Yes, the price of the commodity can certainly go lower and be sustained, but until trading below the 65.000 USD mark is demonstrated for a duration, looking for upside around 66.000 feels logical. However, as day traders also know finding solid lows or durable resistance above is not easy. Thus, wagering on a middle range perhaps between 67.750 to 66.500 may prove like a legitimate playing field in the near-term. It still appears that there is less likelihood of a strong surge higher in WTI Crude Oil compared to a stronger move lower.
- Pain thresholds for speculators are important when they are considering their trades.
- It is unlikely that a chosen direction in WTI Crude Oil will be accomplished right away for a trader.
- Traders must be able to endure some momentum which initially goes against them when wagering on the commodity.
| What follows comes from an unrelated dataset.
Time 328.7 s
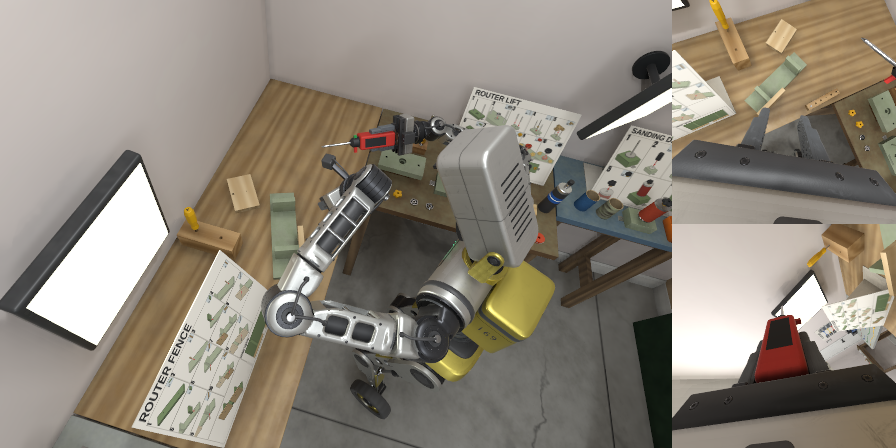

- Stop losses must be used, but also give you enough space to allow WTI Crude Oil to trade when it is battling a range.
The past two months of trading in WTI Crude Oil have been comfortable for traders who have had patience and sought lower values. However, now that the commodity has attained the lower price realms and is banging up against long-term support, trends in WTI Crude Oil will likely be more difficult to find, which means day traders will once again will have to consider active price ranges.
The lows seen last week were intriguing, while not shocking that the 65.200 vicinity was challenged, the 66.000 ratio would have to see sustained trading below to consider the 65.000 mark vulnerable. The Trump administration would certainly like to see prices lower in WTI Crude Oil and this goal will keep them proactive, but at some point business also becomes important and the knowledge that producers must make a profit is legitimate. Meaning that prices that are too low could become problematic too, the temptation to think WTI Crude Oil will remain trading within its current range is not farfetched.